It was a surreal feeling as Bryan Healy walked into Albion Park last Saturday night.
A lifetime ago, 43 years to be precise, Healy headed into the same track with the horse who changed his life, the greatest trotter Australasia has ever seen, Maori’s Idol.
Maori’s Idol won 40 of his 46 starts, became the first trotter (not pacer) to win the Australian Horse of the Year title (1977/78) and has Hall of Fame Legend status in Victoria.
What’s most amazing is Maori’s Idol was so much better than the trotters he raced, Healy and his father, Ric, dared to race him against some of our best pacers. For context, that would be like an under-14s kid playing against AFL footballers. “It’s remarkable really, it’ll never happen again,” Healy said.
And that’s why the 1978 Albion Park raid came about. The Healys decided to take on pacing greats like Paleface Adios, Koala King, Rip Van Winkle, Roma Hanover and others in the Clive Uhr Championship, through two heats into a final. Incredibly he won both heats and ran a mighty second (to Rip Van Winkle) in the final after being “gang-tackled” and made to work incredibly hard to find the lead in the final.
Despite wondering what might have been, Bryan Healy has nothing but good memories of Albion Park.
“I retired about three years ago and moved up (from Marnoo, near Stawell) to live on the Gold Coast, but would you believe last Saturday night was only the second time I’ve been to Albion Park since I was there with Maori’s Idol. It was a strange feeling walking back in,” Healy said.

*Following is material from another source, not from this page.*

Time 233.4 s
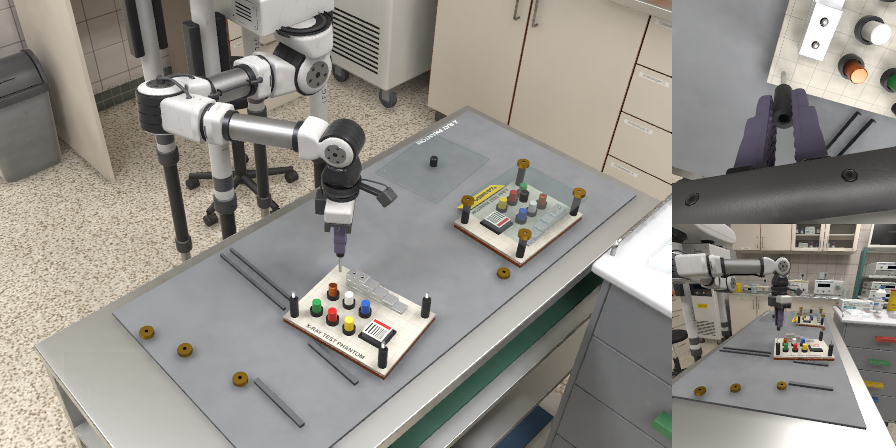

Rip Van Winkle driven by Michael Vanderkemp just behind Maori’s Idol driven by Bryan Healy at Globe Derby Park Dec 1977. Photo: Staff photographer.Source:News Corp Australia
“That trip is one of the greatest memories I have of him, trotters don’t race against the pacers, let alone the very best pacers and let alone beat them. He was an incredible horse, before his time.”
Fittingly, it was another exciting trotter, the brilliant four-year-old mare Pink Galahs, who lured Healy back to “The Creek”, as Albion Park is known.
Healy’s daughter, Laura, bred Pink Galahs and he loved what he saw of the mare winning her first start so much he asked if he could buy a share in her.
It was a great fit and an excited trainer-driver Matty Craven wanted to celebrate it by having Pink Galahs race in the Healy family green and gold colours, those immortalised by Maori’s Idol.
“I never thought I’d see those go around Albion Park again,” Healy said.
Pink Galahs must have sensed the occasion, producing the most stunning performance of her fledgling career and thrashing rivals in the Group 1 Darrell Alexander Trotting Championship final. She became the first trotter to clean-sweep the series, having won heats the previous two weeks.
Healy and Pink Galahs will be back chasing more Group 1 glory in the Queensland Trotters’ Championship at Albion Park this week.
“I’m going back again. She’s great to watch, isn’t she? She’s so fast and her stamina is getting better, too. Sure she’s only small, but she doesn’t race small, she’s a big strider and trots big if you know what I mean,” Healy said.
Anyone who saw her give the leaders a 60m head start and thrash them last Saturday night would agree.